FIG. 12 is a diagram for explaining the configuration of a carriage 40 on which a plurality of electronic component supply apparatuses 1 are mounted. A carriage 40 on which a plurality of electronic component supply devices 1 are mounted is arranged in a component supply unit 53 (see FIG. 1) of the component mounting device 50.
As shown in FIG. 12, the carriage 40 includes a holding base 41 that holds a plurality of electronic component supply apparatuses 1 and a plurality of wheels 42 that support the holding base 41 so as to be movable.

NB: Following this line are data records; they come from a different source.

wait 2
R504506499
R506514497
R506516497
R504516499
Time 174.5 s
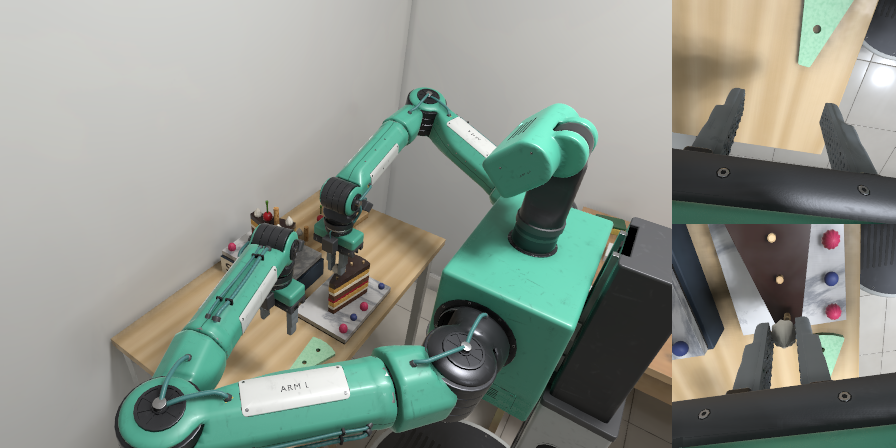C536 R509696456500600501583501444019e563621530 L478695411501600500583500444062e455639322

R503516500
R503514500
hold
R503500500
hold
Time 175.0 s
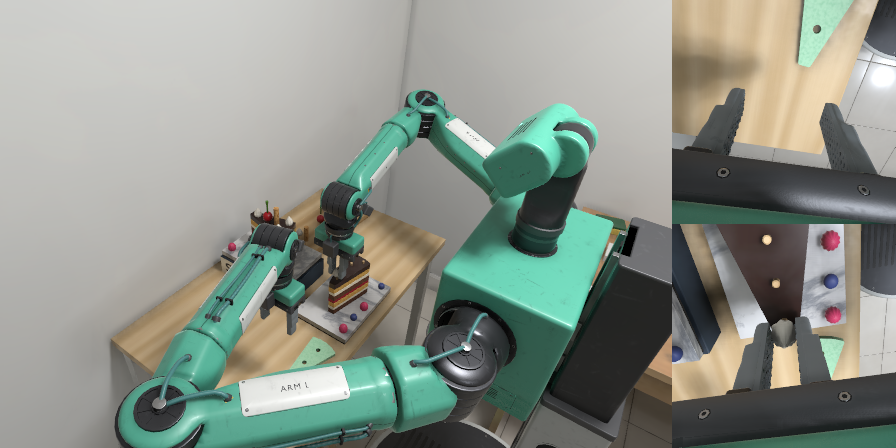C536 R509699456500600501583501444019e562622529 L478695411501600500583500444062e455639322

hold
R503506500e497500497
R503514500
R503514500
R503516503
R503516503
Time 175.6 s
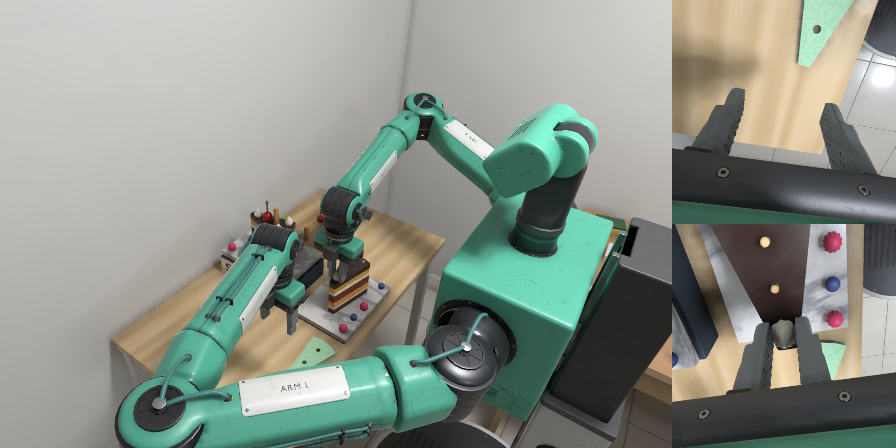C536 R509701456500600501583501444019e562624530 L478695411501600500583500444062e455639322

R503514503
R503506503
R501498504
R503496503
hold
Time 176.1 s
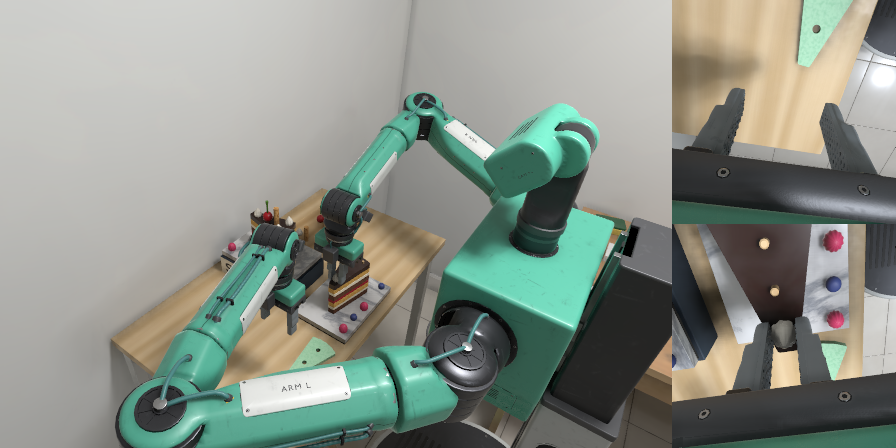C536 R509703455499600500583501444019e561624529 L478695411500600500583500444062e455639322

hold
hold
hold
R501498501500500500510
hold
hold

  The holding table 41 is provided with a fourth positioning slide guide 44 that engages with the first positioning slide guide 17 of the electronic component supply device 1 to support and position the electronic component supply device 1. The fourth positioning slide guide 44 is, for example, a linear convex portion called arigata, but is not limited to this. In addition, the holding base 41 is provided with a fourth connector 45 for the electronic component supply device 1 to exchange power and signals via the carriage 40. Then, the first connector 7 of the electronic component supply apparatus 1 is connected to the fourth connector 45 of the carriage 40, and the first positioning slide guide 17 is engaged with the fourth positioning slide guide 44 so that the electronic component is engaged. The supply device 1 is positioned on the carriage 40.

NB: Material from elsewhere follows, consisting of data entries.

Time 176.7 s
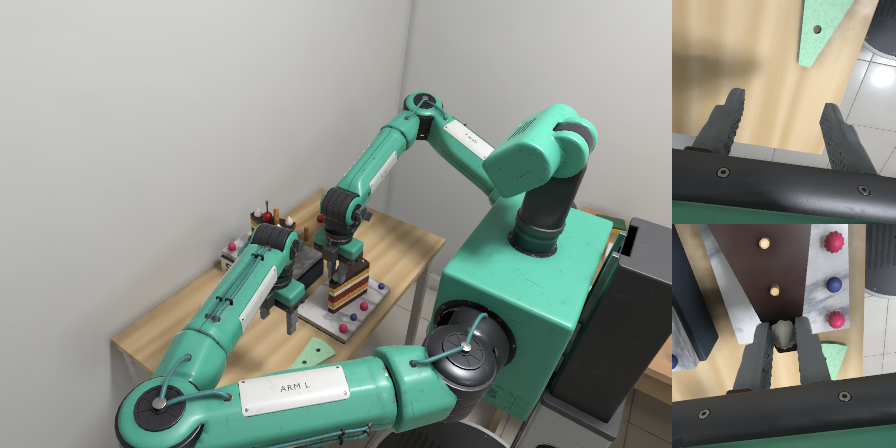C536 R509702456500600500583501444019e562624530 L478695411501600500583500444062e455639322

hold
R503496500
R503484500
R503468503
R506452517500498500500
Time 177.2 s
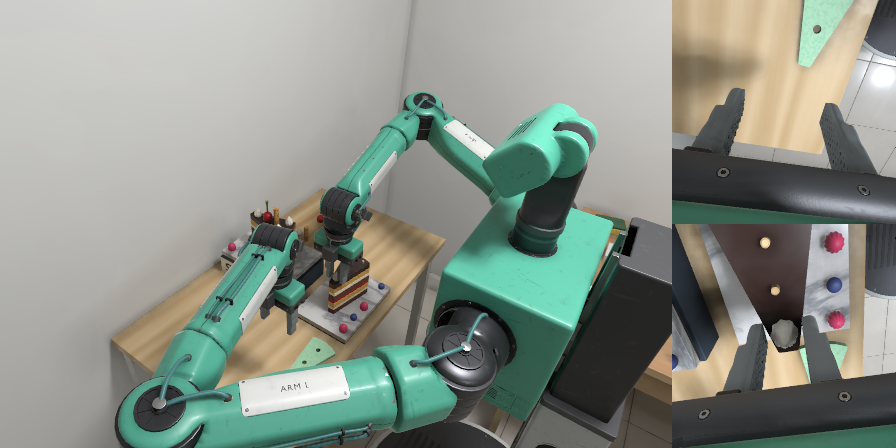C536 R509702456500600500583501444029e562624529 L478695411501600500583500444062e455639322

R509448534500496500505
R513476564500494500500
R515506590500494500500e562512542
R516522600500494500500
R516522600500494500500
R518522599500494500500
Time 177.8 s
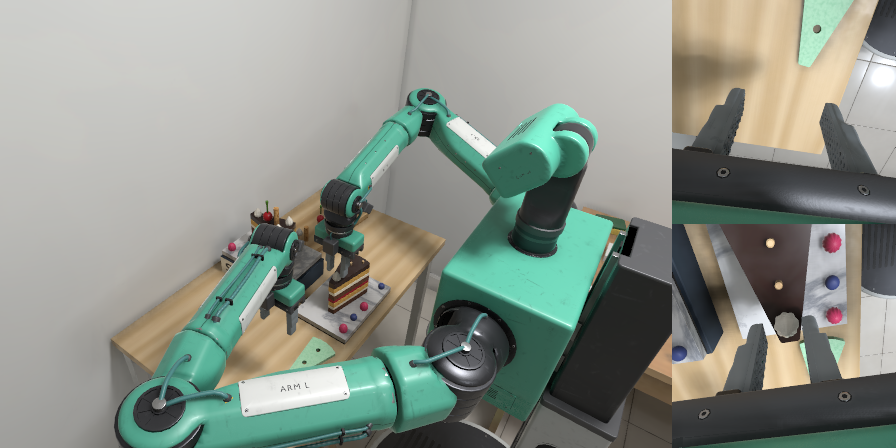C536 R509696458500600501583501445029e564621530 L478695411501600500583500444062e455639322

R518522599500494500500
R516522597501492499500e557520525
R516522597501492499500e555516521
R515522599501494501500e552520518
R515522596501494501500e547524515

  In this manner, by applying the carriage 40 to the component supply unit 53 (see FIG. 1), the component mounting apparatus 50 can mount a plurality of electronic component supply apparatuses 1. In addition, since a plurality of electronic component supply devices 1 can be connected to the carriage 40, a plurality of types of component storage tapes 100 can be provided.

FIG. 13 is a diagram for explaining the configuration of a self-propelled cart (cart) 60 that is installed facing the rear of the cart 40 shown in FIG.
As shown in FIG. 13, the self-propelled carriage 60 includes a reel device holding base (reel device holding portion) 61 and a plurality of wheels 62 that freely support the reel device holding base 61. On the reel device holding base 61, a plurality of reel devices 2 are juxtaposed along the left-right direction.

  The self-propelled carriage 60 includes a first grip portion 67 and a second grip portion 68 that respectively grip the first handle 9 and the second handle 24 of the reel device 2, and the first grip portion 67 and the second grip portion 68. 2, an arm 66 that supports the two gripping portions 68, a linear motion device 65 that supports the arm 66 movably in the left-right direction, and a beam 64 that holds the linear motion device 65. Further, the beam 64 is supported so as to be movable in the front-rear direction by a linear motion device (not shown) movable in the front-rear direction.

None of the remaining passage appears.